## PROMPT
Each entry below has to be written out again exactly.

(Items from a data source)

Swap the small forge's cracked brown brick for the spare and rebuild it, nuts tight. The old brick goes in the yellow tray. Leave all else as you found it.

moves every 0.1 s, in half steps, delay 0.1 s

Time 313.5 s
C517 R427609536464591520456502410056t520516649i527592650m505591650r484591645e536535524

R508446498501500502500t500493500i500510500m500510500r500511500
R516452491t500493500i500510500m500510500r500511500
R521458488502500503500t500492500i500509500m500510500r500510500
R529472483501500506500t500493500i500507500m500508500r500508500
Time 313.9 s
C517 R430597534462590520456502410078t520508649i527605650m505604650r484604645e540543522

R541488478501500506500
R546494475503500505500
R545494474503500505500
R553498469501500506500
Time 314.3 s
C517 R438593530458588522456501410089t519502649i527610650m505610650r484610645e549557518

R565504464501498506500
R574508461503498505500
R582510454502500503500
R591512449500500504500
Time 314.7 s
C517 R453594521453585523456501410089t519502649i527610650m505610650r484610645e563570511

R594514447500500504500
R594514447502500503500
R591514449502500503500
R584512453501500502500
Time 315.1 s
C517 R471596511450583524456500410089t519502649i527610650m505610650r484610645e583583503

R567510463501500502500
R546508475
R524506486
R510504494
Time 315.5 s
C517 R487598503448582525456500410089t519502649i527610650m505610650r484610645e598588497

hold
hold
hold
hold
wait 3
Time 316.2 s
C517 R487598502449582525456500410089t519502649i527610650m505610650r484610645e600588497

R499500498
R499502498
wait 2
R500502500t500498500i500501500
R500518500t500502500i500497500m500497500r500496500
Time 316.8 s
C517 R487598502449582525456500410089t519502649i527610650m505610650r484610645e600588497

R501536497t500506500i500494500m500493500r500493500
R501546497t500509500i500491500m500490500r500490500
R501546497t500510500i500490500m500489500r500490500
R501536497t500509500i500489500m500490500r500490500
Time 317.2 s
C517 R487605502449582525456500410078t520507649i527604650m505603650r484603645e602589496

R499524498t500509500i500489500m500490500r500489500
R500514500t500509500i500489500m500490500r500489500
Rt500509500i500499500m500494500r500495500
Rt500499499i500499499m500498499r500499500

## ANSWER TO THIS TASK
Swap the small forge's cracked brown brick for the spare and rebuild it, nuts tight. The old brick goes in the yellow tray. Leave all else as you found it.

moves every 0.1 s, in half steps, delay 0.1 s

Time 313.5 s
C517 R427609536464591520456502410056t520516649i527592650m505591650r484591645e536535524

R508446498501500502500t500493500i500510500m500510500r500511500
R516452491t500493500i500510500m500510500r500511500
R521458488502500503500t500492500i500509500m500510500r500510500
R529472483501500506500t500493500i500507500m500508500r500508500
Time 313.9 s
C517 R430597534462590520456502410078t520508649i527605650m505604650r484604645e540543522

R541488478501500506500
R546494475503500505500
R545494474503500505500
R553498469501500506500
Time 314.3 s
C517 R438593530458588522456501410089t519502649i527610650m505610650r484610645e549557518

R565504464501498506500
R574508461503498505500
R582510454502500503500
R591512449500500504500
Time 314.7 s
C517 R453594521453585523456501410089t519502649i527610650m505610650r484610645e563570511

R594514447500500504500
R594514447502500503500
R591514449502500503500
R584512453501500502500
Time 315.1 s
C517 R471596511450583524456500410089t519502649i527610650m505610650r484610645e583583503

R567510463501500502500
R546508475
R524506486
R510504494
Time 315.5 s
C517 R487598503448582525456500410089t519502649i527610650m505610650r484610645e598588497

hold
hold
hold
hold
wait 3
Time 316.2 s
C517 R487598502449582525456500410089t519502649i527610650m505610650r484610645e600588497

R499500498
R499502498
wait 2
R500502500t500498500i500501500
R500518500t500502500i500497500m500497500r500496500
Time 316.8 s
C517 R487598502449582525456500410089t519502649i527610650m505610650r484610645e600588497

R501536497t500506500i500494500m500493500r500493500
R501546497t500509500i500491500m500490500r500490500
R501546497t500510500i500490500m500489500r500490500
R501536497t500509500i500489500m500490500r500490500
Time 317.2 s
C517 R487605502449582525456500410078t520507649i527604650m505603650r484603645e602589496

R499524498t500509500i500489500m500490500r500489500
R500514500t500509500i500489500m500490500r500489500
Rt500509500i500499500m500494500r500495500
Rt500499499i500499499m500498499r500499500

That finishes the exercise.